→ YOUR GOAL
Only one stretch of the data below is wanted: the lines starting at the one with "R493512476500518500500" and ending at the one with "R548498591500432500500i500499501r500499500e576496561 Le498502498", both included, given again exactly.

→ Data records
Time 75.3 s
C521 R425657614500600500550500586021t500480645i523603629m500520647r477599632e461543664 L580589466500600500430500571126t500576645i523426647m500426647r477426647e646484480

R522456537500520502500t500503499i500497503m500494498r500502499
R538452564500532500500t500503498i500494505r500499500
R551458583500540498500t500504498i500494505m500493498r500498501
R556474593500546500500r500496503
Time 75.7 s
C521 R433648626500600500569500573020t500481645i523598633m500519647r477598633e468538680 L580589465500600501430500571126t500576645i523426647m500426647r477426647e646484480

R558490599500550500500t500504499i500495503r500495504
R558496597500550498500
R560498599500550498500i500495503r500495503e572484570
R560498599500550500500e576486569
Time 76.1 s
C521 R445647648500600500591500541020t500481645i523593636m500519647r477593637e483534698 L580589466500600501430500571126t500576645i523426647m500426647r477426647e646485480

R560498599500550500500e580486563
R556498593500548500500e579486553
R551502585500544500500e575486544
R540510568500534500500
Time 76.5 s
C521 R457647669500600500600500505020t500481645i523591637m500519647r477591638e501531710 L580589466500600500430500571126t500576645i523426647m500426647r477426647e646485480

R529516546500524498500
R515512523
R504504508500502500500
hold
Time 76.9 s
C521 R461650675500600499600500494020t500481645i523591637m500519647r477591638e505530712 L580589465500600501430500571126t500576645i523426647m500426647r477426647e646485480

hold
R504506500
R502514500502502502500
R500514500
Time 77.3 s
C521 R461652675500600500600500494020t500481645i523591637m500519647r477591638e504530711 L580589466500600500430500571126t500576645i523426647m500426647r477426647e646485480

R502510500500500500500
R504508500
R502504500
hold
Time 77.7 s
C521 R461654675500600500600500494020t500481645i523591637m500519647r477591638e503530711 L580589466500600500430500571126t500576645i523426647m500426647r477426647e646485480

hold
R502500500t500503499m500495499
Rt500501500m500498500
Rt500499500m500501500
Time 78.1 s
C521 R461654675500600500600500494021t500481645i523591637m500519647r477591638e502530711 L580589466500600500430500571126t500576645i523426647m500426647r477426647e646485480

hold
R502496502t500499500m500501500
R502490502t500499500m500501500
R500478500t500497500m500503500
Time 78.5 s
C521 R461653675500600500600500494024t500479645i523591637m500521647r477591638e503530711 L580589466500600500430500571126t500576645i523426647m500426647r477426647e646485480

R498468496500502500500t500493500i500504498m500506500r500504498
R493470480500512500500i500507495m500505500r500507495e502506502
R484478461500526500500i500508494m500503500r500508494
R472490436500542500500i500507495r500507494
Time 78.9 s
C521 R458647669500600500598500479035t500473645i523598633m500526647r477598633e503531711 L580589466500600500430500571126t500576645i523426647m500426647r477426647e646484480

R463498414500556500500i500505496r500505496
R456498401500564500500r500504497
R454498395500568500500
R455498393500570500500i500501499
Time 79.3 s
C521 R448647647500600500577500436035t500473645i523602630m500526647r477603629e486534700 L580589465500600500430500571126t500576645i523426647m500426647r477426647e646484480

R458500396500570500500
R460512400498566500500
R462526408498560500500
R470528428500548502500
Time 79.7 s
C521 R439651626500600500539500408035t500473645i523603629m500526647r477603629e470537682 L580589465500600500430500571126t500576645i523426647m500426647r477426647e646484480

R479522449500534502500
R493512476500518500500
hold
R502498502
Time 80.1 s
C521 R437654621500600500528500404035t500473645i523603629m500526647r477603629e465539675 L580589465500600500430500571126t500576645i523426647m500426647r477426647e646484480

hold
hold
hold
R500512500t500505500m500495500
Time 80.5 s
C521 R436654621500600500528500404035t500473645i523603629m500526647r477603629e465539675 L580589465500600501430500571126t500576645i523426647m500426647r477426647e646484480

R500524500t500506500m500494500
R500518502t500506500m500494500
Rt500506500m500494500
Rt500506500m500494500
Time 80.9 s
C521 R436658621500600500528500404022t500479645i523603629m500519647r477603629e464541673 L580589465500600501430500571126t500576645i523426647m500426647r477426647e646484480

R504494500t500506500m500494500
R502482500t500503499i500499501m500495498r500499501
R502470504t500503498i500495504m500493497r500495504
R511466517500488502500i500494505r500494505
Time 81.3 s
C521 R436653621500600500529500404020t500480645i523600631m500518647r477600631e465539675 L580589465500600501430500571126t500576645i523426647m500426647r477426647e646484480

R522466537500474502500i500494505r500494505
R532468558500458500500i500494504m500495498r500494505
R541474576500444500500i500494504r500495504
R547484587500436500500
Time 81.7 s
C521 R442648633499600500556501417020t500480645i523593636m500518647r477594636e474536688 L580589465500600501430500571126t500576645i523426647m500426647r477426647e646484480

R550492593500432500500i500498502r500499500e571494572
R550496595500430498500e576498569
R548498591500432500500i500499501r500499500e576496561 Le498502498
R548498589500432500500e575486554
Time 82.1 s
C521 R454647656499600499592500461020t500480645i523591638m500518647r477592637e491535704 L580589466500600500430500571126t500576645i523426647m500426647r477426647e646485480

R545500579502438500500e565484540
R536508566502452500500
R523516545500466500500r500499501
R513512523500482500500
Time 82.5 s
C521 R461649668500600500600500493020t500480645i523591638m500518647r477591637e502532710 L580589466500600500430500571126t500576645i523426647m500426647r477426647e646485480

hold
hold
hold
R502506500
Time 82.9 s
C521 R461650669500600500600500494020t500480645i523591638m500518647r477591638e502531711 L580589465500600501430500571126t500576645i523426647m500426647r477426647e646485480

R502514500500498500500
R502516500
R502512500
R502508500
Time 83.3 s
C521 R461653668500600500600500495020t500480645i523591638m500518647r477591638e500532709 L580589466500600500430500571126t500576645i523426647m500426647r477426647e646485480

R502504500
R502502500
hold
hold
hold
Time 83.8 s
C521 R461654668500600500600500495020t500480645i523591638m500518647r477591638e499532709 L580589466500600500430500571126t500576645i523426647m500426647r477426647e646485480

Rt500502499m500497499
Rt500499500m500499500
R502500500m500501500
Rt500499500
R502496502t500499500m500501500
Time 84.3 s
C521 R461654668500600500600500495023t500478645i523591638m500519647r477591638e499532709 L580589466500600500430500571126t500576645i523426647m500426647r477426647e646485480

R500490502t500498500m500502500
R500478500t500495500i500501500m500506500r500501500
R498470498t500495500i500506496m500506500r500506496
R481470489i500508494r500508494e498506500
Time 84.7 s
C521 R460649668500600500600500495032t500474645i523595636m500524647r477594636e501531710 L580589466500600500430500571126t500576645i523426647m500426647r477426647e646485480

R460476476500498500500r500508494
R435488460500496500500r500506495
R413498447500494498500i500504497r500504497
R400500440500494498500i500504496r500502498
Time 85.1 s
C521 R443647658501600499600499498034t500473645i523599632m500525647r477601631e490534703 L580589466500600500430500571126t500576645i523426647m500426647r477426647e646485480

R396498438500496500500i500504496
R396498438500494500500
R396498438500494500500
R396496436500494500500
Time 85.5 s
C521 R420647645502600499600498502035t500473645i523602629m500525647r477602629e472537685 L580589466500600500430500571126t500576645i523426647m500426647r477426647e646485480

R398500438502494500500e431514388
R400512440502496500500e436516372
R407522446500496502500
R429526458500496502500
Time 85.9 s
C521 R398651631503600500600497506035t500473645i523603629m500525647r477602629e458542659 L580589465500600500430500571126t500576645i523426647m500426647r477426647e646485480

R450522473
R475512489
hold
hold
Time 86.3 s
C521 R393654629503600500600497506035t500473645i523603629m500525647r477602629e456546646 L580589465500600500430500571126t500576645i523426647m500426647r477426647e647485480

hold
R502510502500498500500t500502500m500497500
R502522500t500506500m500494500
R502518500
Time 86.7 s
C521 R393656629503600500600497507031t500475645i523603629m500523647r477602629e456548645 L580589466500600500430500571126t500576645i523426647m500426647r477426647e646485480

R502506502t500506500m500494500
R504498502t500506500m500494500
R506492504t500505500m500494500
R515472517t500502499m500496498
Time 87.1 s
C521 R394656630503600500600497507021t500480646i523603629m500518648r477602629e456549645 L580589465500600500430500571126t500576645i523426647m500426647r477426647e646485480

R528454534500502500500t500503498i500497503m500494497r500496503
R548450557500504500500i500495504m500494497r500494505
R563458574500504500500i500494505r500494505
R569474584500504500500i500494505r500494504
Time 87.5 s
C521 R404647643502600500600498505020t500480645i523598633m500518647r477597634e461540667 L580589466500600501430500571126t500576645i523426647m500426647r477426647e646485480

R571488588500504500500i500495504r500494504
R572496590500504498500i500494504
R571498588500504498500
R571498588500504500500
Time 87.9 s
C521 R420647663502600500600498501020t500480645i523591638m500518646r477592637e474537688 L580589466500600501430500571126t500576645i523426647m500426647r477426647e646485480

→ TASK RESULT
R493512476500518500500
hold
R502498502
Time 80.1 s
C521 R437654621500600500528500404035t500473645i523603629m500526647r477603629e465539675 L580589465500600500430500571126t500576645i523426647m500426647r477426647e646484480

hold
hold
hold
R500512500t500505500m500495500
Time 80.5 s
C521 R436654621500600500528500404035t500473645i523603629m500526647r477603629e465539675 L580589465500600501430500571126t500576645i523426647m500426647r477426647e646484480

R500524500t500506500m500494500
R500518502t500506500m500494500
Rt500506500m500494500
Rt500506500m500494500
Time 80.9 s
C521 R436658621500600500528500404022t500479645i523603629m500519647r477603629e464541673 L580589465500600501430500571126t500576645i523426647m500426647r477426647e646484480

R504494500t500506500m500494500
R502482500t500503499i500499501m500495498r500499501
R502470504t500503498i500495504m500493497r500495504
R511466517500488502500i500494505r500494505
Time 81.3 s
C521 R436653621500600500529500404020t500480645i523600631m500518647r477600631e465539675 L580589465500600501430500571126t500576645i523426647m500426647r477426647e646484480

R522466537500474502500i500494505r500494505
R532468558500458500500i500494504m500495498r500494505
R541474576500444500500i500494504r500495504
R547484587500436500500
Time 81.7 s
C521 R442648633499600500556501417020t500480645i523593636m500518647r477594636e474536688 L580589465500600501430500571126t500576645i523426647m500426647r477426647e646484480

R550492593500432500500i500498502r500499500e571494572
R550496595500430498500e576498569
R548498591500432500500i500499501r500499500e576496561 Le498502498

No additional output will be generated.